[R] Fast update of a lot of records in a database?

Sat May 20 17:22:54 CEST 2006

On 5/20/2006 8:15 AM, Steve Miller wrote:
> Though I'd question the prudence of doing mass database changes through R: 
> 
> Other things equal, single updates in a loop should be slower than a
> correlated update due to the performance costs of bind and execute (and
> perhaps even parse). Also, updates are generally slower than inserts because
> of rollback and logging, and the potential of introducing chained blocks to
> hold the updates. The correlated temporary table update should be faster
> than the original, provided indexing is appropriate (i.e an index on
> bigtable.id).
> 
> Any chance you could create a new bigtable as a join select of old bigtable
> and updates?
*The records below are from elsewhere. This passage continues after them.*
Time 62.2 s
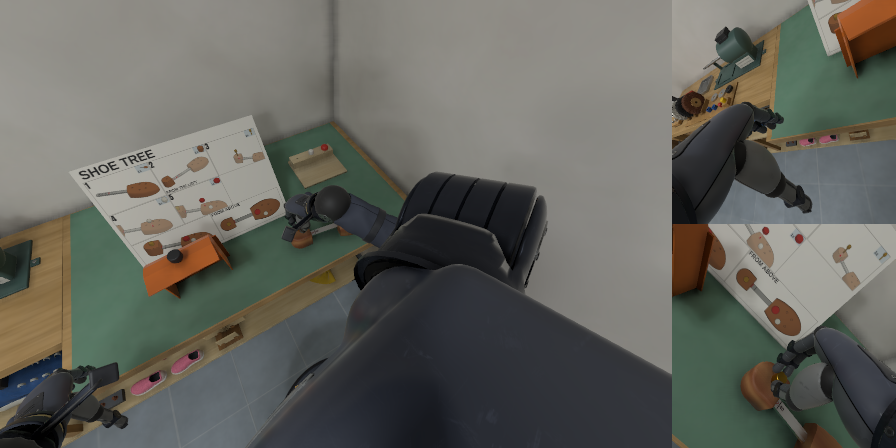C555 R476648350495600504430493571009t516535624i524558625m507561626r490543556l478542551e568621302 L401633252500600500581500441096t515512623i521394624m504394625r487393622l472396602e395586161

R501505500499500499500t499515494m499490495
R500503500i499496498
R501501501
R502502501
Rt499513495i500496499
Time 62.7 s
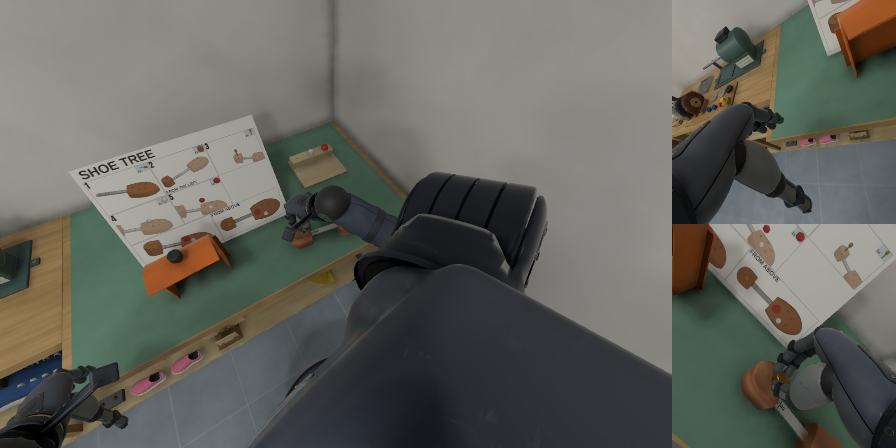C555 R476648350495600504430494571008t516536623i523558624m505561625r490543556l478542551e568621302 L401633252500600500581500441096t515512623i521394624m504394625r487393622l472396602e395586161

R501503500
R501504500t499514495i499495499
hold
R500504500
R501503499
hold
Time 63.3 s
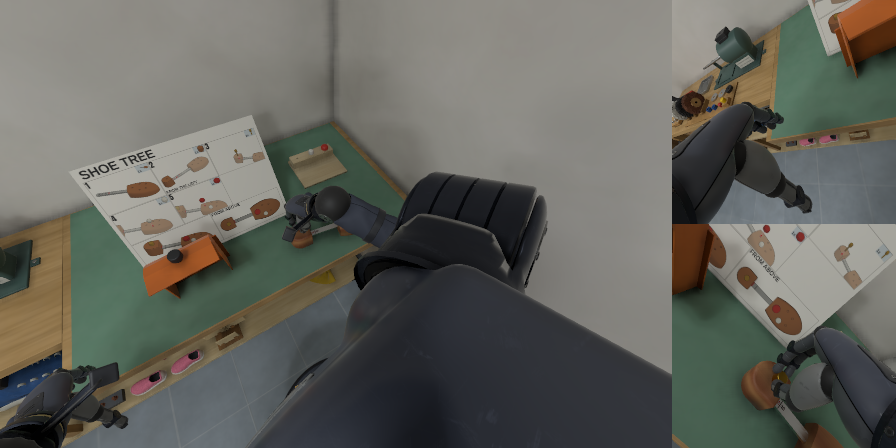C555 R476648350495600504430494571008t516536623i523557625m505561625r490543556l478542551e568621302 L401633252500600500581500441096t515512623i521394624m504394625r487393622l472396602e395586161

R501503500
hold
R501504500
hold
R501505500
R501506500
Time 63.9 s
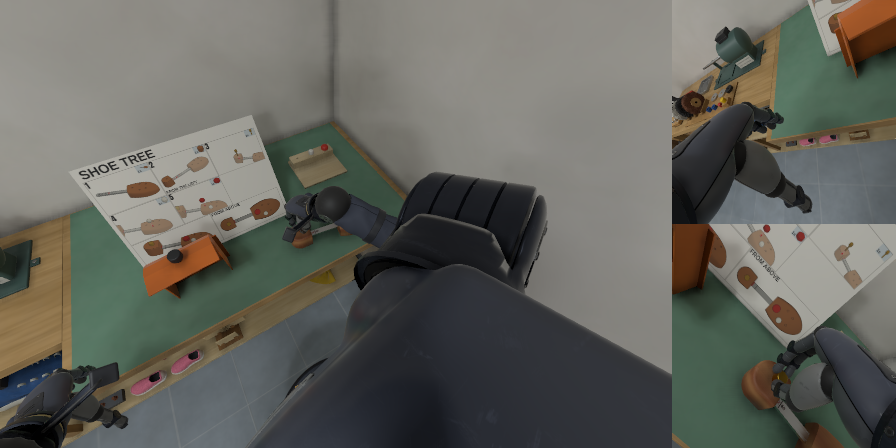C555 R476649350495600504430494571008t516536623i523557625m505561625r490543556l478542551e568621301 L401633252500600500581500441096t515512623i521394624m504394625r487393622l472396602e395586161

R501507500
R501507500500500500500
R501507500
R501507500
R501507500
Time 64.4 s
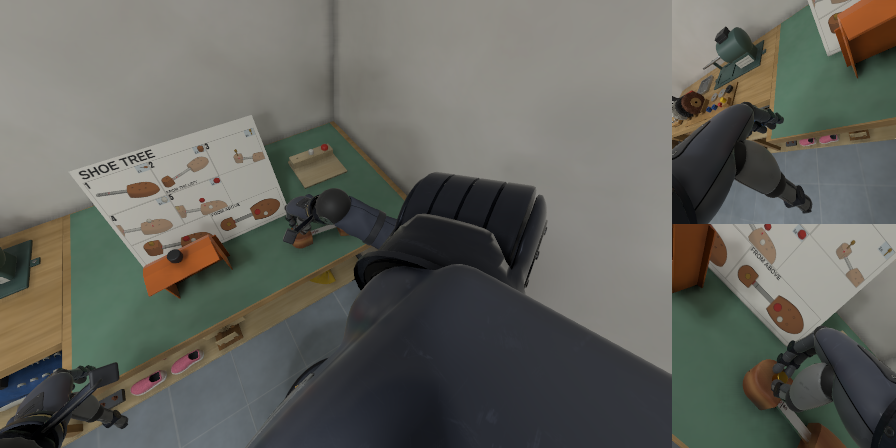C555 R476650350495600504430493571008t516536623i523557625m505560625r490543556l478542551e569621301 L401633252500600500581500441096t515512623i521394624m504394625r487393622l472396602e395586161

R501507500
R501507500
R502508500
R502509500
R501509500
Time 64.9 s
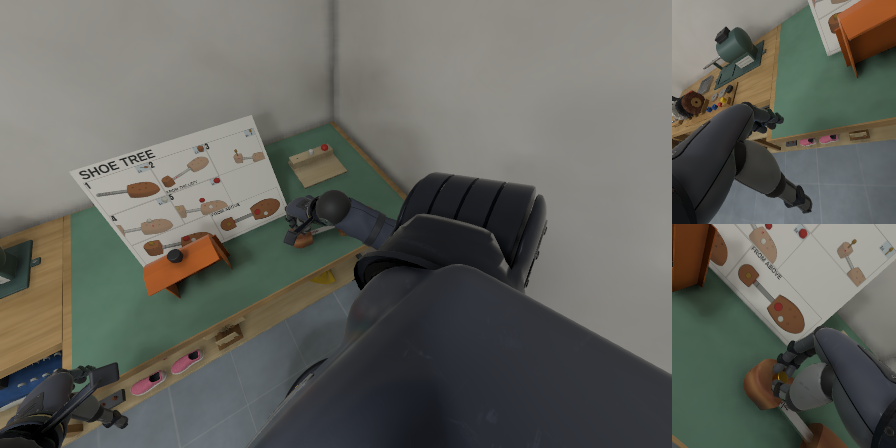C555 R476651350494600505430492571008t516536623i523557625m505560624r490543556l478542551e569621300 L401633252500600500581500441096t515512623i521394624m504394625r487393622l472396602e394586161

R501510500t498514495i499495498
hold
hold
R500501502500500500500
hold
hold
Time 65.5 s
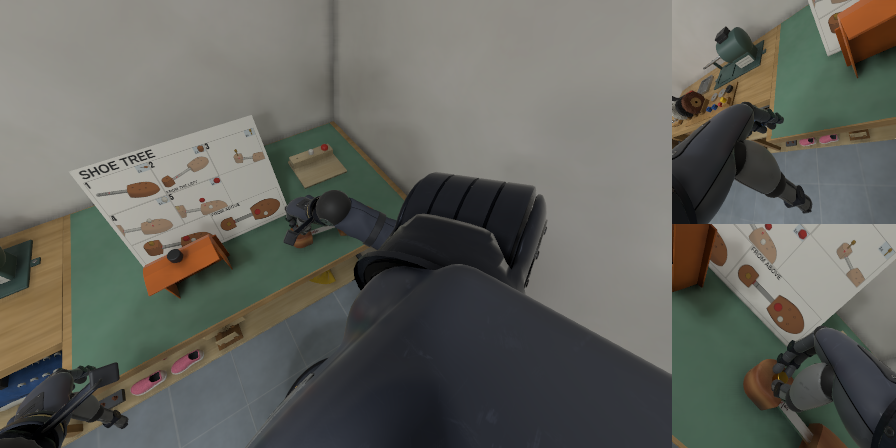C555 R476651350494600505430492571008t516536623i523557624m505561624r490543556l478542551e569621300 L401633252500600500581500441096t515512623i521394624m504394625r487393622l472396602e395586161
This would be faster still. 

Some context would probably be helpful here:

The table will eventually record the results of a long simulation.  This 
step is just initializing some columns of the table that will be used to 
target the following simulations.  That is, there are 400000 records in 
the table, and we need to select which ones to work on.  The criterion 
we're using is relatively straightforward to calculate (takes about a 
minute on an in-memory copy of the full table).  The simulations 
themselves are slow and memory intensive, so we need to do them in small 
batches (approx 100 records at a time); after each batch, the criterion 
for that batch will be updated in order to target the next batch.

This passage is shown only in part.